「はらへったにゃー」  
「言わないで下さい。悲しくなりますから」  
 丸まった麦わらが転がる荒野に二人の人影がありました。  
 背の大きい方の人影は、銀毛に縞模様の女性のネコでした。彼女は簡素な皮鎧に身を包み、  
ネコネコ教団の聖印の入った槍を杖にしてのたのたと歩いていました。  
「にゃんでこうなったのかのかにゃー」  
「ニャンパラリ様が地図みて迷ったからです」  
 一刀両断に切り捨てた小さい方の人影は、小学校高学年ぐらいの外見の三毛猫のマダラでした。  
彼は簡素な麻布の服を身にまとい、大きなリュックを背負って主人の旅のお供をしているのでした。  
「トッテンパラリがちゃんと教えてくれれば迷わなかったにゃー」  
「『今度こそは迷わないにゃー』とかいって地図に触らせてくれなかったのはニャンパラリ様です」  
 このニャンパラリとトッテンパラリというのは教団からの洗礼名なので気にしてはいけません。  
「もう三日もサソリとネズミしか食べてないにゃー。飢え死にしそうにゃー」  
「安心して下さい。僕は三日も水しか飲んでないのにまだ死んでませんから」  
 明らかに年下の従者でしたが、泣き言一つ言わずに主人を励まします。発言内容は悲しすぎるものでしたが。  
「トッテンパラリは身体がちっちゃいから燃費がイイのにゃ!にゃーはもうそろそろ何か食べないと  
 死んじゃうにゃー!!」  
「そうは言われましても……おや?あれは……街?」  
「にゃんと!?」  
 トッテンパラリが指した先の山裾には、建物の影らしきものが確かにありました。遠すぎてよくわかりませんでしたが。  
「ご、ご飯だにゃー!!」  
 どこにこれだけの元気を隠していたのでしょう。ニャンパラリは全速力でその方向に駆けだしていきました。  
土煙すら上げて走り去る主人に、トッテンパラリはため息を一つついて小走りについて行きました。  
 
 
 街をあらかた探索した二人は、酒場でため息を付き合っていました。  
「誰もいないみたいですね」  
「そんなことはどうでもいいにゃー!なんで食べ物もないのにゃー!?」  
「どうやら廃棄された炭坑街の様です。引き上げの際に荷物はあらかた持って行ってしまったんでしょう」  
「それでもにゃーのために酒樽の一つも残しとけにゃー!!」  
 腹が減りすぎて怒りのベクトルが理不尽な方向に向かっていました。  
「でも、水は補給できましたし」  
「水だけで動けるのはアイアンキングと体内に常温核融合炉をもってるトッテンパラリだけにゃー!!  

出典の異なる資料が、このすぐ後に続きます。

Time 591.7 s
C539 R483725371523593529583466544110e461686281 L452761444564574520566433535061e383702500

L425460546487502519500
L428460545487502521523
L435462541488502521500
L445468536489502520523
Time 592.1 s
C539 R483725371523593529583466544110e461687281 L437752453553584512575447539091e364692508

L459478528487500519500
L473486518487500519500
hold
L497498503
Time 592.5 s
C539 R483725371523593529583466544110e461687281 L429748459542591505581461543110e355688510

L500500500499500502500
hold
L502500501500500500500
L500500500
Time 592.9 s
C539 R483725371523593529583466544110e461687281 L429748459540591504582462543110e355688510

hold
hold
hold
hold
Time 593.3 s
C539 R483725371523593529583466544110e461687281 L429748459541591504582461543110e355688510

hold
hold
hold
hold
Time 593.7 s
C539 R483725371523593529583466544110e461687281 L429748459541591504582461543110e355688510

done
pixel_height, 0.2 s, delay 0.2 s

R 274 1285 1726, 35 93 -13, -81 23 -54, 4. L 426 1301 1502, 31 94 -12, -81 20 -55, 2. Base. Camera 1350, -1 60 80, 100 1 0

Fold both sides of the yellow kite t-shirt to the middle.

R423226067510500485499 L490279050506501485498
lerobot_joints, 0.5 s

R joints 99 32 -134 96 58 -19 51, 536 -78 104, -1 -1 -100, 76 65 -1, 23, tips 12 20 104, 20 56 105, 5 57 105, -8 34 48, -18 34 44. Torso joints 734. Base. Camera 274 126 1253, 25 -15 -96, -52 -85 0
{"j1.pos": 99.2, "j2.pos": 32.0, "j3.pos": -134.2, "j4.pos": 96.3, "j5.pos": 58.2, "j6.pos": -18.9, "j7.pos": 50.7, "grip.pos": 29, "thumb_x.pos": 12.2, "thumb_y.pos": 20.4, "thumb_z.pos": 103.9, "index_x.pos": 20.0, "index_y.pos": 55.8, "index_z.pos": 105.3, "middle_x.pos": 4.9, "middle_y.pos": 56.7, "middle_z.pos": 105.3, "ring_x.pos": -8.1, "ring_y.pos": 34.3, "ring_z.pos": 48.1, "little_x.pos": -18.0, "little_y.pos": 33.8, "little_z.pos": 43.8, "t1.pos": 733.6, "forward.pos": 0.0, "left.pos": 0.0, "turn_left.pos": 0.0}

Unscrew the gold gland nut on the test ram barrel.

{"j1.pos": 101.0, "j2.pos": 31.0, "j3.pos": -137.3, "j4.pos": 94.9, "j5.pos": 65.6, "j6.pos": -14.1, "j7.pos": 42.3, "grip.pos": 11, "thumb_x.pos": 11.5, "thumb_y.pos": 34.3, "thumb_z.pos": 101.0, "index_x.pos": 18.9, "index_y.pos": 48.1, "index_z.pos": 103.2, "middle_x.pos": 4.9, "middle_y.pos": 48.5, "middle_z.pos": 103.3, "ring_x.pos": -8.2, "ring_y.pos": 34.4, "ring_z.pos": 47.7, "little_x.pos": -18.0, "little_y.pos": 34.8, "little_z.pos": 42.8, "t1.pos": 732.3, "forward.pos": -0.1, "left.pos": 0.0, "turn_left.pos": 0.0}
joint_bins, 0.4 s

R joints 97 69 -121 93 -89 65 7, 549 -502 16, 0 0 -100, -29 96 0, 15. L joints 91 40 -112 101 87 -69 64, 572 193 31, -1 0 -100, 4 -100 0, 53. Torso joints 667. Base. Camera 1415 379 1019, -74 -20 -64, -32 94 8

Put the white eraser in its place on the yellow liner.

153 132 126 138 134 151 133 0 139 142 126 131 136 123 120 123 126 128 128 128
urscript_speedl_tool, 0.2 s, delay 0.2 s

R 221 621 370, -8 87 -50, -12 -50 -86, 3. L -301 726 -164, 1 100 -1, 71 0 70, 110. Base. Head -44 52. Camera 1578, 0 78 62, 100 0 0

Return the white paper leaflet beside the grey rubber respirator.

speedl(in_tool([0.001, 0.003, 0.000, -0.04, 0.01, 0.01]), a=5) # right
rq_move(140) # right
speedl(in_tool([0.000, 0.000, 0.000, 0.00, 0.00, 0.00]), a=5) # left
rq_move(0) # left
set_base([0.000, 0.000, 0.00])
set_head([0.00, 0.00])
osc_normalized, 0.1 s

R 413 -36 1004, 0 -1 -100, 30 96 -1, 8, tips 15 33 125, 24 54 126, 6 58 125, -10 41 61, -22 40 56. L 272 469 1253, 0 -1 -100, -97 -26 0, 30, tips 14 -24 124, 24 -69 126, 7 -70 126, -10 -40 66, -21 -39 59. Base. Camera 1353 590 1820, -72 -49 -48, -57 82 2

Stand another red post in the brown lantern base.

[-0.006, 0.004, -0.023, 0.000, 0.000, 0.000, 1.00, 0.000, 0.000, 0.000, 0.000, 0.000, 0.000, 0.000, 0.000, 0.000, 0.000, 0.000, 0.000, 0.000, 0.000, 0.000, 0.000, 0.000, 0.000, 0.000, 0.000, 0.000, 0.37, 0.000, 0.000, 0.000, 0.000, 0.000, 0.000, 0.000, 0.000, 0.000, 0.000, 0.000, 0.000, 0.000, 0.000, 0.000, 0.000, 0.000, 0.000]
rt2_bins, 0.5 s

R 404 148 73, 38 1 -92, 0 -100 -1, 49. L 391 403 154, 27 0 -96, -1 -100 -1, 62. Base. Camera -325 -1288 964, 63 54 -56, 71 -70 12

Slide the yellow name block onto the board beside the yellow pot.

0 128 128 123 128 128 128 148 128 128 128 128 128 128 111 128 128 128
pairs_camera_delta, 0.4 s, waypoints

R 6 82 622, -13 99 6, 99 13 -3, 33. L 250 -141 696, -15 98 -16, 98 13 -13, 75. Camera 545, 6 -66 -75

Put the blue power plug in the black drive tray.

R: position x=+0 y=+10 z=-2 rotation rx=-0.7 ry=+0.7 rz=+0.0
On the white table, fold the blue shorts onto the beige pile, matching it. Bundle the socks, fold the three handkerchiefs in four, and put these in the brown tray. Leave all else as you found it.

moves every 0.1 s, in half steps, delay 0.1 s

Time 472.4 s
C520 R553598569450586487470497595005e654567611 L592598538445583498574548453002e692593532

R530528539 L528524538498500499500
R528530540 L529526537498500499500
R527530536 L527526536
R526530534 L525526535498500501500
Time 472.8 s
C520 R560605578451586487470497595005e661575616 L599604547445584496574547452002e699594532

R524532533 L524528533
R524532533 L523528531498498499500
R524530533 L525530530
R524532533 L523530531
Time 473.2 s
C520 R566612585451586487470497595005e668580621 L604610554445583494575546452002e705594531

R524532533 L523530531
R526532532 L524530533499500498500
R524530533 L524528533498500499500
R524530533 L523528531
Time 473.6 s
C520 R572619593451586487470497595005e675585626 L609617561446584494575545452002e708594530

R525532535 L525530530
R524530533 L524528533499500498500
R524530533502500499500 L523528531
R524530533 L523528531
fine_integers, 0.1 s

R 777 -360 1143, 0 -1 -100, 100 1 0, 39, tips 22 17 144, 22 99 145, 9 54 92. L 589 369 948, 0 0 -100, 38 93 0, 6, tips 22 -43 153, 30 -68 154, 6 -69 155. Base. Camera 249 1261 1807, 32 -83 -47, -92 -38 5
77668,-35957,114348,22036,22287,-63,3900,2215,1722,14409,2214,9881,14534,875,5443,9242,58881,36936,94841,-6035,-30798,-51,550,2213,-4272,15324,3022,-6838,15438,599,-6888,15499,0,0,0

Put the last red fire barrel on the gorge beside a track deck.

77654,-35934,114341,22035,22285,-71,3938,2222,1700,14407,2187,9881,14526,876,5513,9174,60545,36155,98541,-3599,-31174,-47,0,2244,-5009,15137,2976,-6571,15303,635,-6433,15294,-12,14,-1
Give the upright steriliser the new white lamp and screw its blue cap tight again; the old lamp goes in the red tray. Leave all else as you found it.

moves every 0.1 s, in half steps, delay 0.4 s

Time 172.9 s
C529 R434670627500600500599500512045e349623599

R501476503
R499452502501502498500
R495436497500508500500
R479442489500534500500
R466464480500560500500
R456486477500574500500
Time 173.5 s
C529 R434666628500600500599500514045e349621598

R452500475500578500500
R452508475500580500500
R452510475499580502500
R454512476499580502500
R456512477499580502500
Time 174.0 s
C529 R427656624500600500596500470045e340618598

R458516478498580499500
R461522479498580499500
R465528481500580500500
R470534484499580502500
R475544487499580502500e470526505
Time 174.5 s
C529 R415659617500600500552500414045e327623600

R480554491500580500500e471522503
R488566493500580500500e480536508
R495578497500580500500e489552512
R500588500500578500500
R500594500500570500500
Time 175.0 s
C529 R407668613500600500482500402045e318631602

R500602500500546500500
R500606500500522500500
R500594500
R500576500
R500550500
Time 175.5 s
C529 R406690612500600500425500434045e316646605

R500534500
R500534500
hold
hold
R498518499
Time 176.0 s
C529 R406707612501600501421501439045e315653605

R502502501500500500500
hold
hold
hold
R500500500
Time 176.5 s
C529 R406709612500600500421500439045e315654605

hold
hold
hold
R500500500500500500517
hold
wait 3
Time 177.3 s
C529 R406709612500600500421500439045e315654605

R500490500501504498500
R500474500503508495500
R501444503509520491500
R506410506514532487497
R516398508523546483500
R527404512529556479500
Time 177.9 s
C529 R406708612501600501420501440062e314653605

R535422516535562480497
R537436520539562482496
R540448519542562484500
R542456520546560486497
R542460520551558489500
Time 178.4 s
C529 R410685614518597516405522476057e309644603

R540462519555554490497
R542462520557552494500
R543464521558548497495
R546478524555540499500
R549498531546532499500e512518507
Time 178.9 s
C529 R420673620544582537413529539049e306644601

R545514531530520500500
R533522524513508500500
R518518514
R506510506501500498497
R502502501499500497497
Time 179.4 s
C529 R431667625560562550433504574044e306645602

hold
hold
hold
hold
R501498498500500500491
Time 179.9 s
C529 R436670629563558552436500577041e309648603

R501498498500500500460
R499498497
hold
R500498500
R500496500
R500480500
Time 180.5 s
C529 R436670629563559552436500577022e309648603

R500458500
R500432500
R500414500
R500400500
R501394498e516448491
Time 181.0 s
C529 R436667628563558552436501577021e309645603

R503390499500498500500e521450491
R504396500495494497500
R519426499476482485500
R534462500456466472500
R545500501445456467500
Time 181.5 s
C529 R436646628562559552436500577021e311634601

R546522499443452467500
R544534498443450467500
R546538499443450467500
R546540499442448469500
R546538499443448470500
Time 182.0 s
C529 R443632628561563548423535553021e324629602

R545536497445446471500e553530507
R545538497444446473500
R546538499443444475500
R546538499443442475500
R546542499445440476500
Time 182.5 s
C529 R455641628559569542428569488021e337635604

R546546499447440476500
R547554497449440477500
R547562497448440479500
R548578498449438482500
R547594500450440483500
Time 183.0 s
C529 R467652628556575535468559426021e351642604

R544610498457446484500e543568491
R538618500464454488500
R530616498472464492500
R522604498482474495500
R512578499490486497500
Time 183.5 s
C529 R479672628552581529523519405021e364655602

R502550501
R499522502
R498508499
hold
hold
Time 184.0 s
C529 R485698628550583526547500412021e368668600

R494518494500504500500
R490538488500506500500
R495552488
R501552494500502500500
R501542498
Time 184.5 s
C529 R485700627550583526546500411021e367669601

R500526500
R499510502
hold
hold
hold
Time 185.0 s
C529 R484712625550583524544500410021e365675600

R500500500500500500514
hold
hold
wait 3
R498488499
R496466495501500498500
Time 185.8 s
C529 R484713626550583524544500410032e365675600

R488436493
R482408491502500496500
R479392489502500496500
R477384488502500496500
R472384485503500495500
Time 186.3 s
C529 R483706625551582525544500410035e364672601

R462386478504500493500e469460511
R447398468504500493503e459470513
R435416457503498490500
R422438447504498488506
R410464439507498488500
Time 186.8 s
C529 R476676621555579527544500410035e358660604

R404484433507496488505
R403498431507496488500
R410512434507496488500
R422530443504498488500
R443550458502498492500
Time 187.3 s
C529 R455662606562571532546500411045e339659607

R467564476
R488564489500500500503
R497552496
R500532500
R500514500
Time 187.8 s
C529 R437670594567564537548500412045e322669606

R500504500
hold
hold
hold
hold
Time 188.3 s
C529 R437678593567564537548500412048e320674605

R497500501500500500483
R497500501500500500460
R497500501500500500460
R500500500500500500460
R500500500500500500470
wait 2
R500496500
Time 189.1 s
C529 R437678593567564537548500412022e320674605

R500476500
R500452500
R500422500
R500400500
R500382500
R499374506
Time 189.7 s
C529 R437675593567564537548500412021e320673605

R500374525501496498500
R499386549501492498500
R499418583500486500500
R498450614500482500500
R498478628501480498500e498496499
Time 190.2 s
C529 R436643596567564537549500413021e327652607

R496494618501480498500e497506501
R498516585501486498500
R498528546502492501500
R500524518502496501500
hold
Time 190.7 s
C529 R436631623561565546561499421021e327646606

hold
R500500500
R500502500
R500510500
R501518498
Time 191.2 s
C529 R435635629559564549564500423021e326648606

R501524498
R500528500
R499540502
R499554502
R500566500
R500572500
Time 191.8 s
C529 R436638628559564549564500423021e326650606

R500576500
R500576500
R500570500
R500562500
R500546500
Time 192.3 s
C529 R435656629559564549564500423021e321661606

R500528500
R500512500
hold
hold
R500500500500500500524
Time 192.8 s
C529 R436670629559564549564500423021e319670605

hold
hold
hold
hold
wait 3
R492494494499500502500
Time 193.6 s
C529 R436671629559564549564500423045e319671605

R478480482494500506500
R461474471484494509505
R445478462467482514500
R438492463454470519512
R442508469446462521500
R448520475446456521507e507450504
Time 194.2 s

 にゃーは何か食べない限りもう一歩も動けないにゃー!!」  
 自分の従者をハイテクサイボーグ呼ばわりして、ニャンパラリは拗ねきってしまいました。  
 こうなると梃子でも動きません。トッテンパラリは困り果てつつも、立ち上がりました。  
「じゃあ何か無いか探してきます。ここでお待ち下さい」  
「にゃー……」  
 さんざっぱら吠えて元気を使い果たしてしまったニャンパラリは、カウンターの奥にいく  
トッテンパラリを見送りつつ眠ってしまいました。  
 
 じゅー。という音を聞いたニャンパラリは目を覚ましました。気がつくとカウンターの向こうで  
トッテンパラリが何か料理をしていました。  
「にゃー!?なにか食べるものがあったにゃー!?」  
「今しばしお待ちを、すぐに第一弾ができあがりますから」  
「ばんざいにゃー!!」  
 ほどなくして、トッテンパラリが何かをお皿に載せてやってきました。どうやら揚げ物のようでした。  
「天にまします偉大な中略いただきますにゃー!」  
 飛び上がらんばかりによろこんでニャンパラリが、感謝の祈りもそこそこに揚げ物にかぶりつきます。  
 中身は食べられる野草やトカゲ程度の様でしたが、ふわふわかりかりの絶妙な揚げ具合、そして  
久々に食べる温かさがとっても美味しく感じられました。  
「おかわりにゃー!!」  
「はいただいま」  
 こんな調子で、久しぶりに満腹ならずとも食事が出来た二人は食後の白湯で一服しました。  
「にゃー。しかし、良く揚げ物なんてできたにゃー」  
「はい、キッチン下の倉庫に小麦粉がすこしと、ランタン用の菜種油が古くならずに残ってましたから」  
「にゃー?ランタン油!?……まあでもうまかったのにゃ。褒めてやるにゃ」  
「ありがとうございます」  
 こうして荒野のテンプラナイトは更けていくのでした。